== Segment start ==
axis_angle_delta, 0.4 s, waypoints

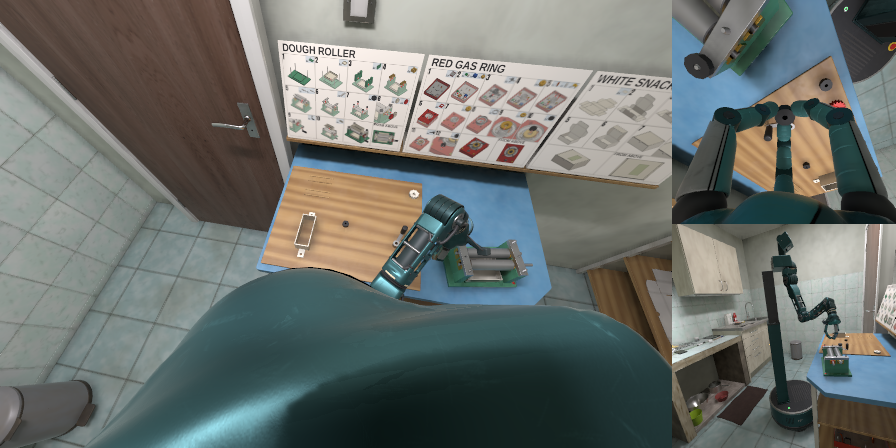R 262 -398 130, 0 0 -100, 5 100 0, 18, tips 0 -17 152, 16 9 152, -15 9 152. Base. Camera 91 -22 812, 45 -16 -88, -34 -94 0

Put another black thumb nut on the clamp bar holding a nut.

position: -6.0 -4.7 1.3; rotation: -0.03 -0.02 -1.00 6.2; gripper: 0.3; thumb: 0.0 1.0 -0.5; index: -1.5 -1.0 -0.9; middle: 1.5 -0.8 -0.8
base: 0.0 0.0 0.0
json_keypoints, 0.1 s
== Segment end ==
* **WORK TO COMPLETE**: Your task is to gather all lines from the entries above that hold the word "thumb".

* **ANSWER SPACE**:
Put another black thumb nut on the clamp bar holding a nut.
position: -6.0 -4.7 1.3; rotation: -0.03 -0.02 -1.00 6.2; gripper: 0.3; thumb: 0.0 1.0 -0.5; index: -1.5 -1.0 -0.9; middle: 1.5 -0.8 -0.8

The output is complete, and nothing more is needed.